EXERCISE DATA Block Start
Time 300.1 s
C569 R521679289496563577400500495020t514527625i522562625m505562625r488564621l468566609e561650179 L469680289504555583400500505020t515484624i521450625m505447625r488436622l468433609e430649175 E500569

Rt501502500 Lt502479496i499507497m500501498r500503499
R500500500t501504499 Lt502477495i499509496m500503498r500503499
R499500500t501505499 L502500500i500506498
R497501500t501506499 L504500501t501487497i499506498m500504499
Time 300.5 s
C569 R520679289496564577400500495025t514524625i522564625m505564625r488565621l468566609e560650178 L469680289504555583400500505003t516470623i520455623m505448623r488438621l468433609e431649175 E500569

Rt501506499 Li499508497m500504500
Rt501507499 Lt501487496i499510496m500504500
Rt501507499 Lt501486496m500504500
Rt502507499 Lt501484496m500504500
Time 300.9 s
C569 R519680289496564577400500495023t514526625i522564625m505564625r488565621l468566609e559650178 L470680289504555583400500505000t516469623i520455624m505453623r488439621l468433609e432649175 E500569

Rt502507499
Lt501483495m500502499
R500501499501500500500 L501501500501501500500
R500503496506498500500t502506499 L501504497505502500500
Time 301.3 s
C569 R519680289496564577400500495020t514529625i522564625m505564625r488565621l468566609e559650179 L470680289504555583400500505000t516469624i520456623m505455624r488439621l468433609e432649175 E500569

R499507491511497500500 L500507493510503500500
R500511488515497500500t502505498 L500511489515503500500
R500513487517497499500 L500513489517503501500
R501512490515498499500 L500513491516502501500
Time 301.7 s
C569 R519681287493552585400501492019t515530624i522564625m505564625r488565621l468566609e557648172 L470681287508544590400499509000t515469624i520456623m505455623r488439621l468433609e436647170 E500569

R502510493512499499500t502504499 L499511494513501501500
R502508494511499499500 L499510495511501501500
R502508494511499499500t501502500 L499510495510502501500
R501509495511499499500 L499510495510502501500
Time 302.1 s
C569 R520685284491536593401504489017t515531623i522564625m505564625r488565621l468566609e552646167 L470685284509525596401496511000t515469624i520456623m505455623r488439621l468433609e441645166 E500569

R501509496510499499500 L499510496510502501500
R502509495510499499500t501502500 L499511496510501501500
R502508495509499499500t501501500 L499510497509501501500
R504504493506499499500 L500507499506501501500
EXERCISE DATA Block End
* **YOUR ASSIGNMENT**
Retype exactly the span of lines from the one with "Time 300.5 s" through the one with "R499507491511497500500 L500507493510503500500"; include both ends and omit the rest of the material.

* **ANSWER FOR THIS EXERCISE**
Time 300.5 s
C569 R520679289496564577400500495025t514524625i522564625m505564625r488565621l468566609e560650178 L469680289504555583400500505003t516470623i520455623m505448623r488438621l468433609e431649175 E500569

Rt501506499 Li499508497m500504500
Rt501507499 Lt501487496i499510496m500504500
Rt501507499 Lt501486496m500504500
Rt502507499 Lt501484496m500504500
Time 300.9 s
C569 R519680289496564577400500495023t514526625i522564625m505564625r488565621l468566609e559650178 L470680289504555583400500505000t516469623i520455624m505453623r488439621l468433609e432649175 E500569

Rt502507499
Lt501483495m500502499
R500501499501500500500 L501501500501501500500
R500503496506498500500t502506499 L501504497505502500500
Time 301.3 s
C569 R519680289496564577400500495020t514529625i522564625m505564625r488565621l468566609e559650179 L470680289504555583400500505000t516469624i520456623m505455624r488439621l468433609e432649175 E500569

R499507491511497500500 L500507493510503500500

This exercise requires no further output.